Kanal D'de sunduğu ana haber bülteninin sadece ilk gecesine
bakarak 'Olur' ya da 'Olmaz' demek, en hafifi tabiriyle insafsızlık
olur. Zira İsmail Küçükkaya'nın FOX 'Çalar Saat'teki ilk günü daha
dün gibi aklımda. Alnında biriken ter damlaları, pancar gibi
kızarmış yüzüyle, elini kolunu nereye koyacağını bilemiyor,
kekeliyor, iki cümleyi bir araya getiremiyordu. Küçükkaya, dört yıl
içinde haber sunmayı hepimizin gözü önünde ekranda tecrübe ederek
öğrendi. Bu nedenle Ahmet Hakan'ın ilk gece kusurları da zaman
ilacıyla rehabilite edilebilir.
Örneğin, daha tempolu konuşması öğütlenebilir.
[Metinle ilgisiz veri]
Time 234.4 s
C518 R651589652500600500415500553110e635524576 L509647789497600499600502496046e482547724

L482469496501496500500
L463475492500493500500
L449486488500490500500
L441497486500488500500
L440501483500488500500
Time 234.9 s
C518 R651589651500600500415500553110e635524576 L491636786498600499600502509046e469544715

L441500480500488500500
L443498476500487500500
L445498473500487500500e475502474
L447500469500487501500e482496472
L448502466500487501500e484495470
Sunduğu şeyin ucu açık tartışma programı 'Tarafsız Bölge' değil,
her saniyesi kıymetli ana haber bülteni olduğu
hatırlatılabilir.
Muhabirlere ve canlı yayın konuklarına soru sorarken adeta metin
okuyarak değil, spontane, canlı ve hakim bir tavır takınması
sağlanabilir. Stüdyoyu ve kameraları kullanma tekniği, gündüz boş
stüdyolarda yapılacak seri antrenmanlarla geliştirilebilir.
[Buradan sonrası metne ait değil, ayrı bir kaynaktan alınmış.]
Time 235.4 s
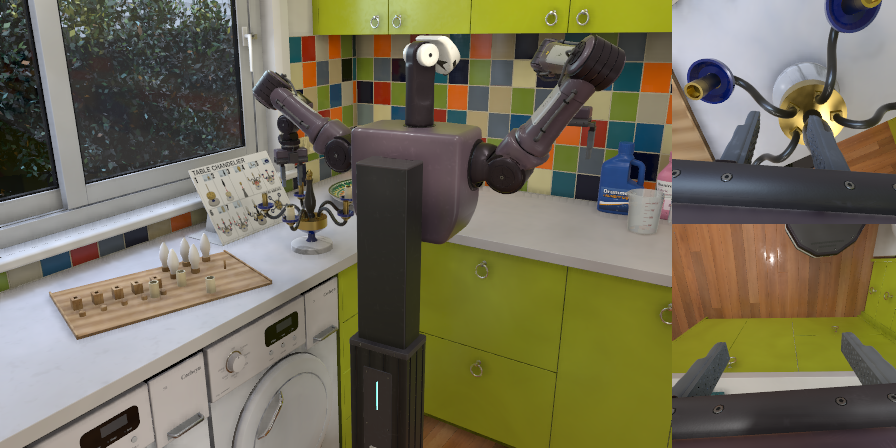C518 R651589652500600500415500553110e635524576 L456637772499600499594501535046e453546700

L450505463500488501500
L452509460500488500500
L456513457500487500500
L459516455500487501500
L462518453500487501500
Peki ama Kanal D, neden durup dururken Ahmet Hakan'ı haber ekranına
sürme ihtiyacı hissetti? Habere siyasi derinlik ya da yorum
ağırlığı kazandırmak için mi? Eğer öyleyse, Ahmet Hakan ilk gece
görevini hiç de iyi yapmadı.
Haberleri bir anchor bilgeliğiyle anlatmadı, sadece prompter'dan
okuyup geçti.
Ee zaten Serdar Cebe bunu hakkıyla yapmıyor muydu?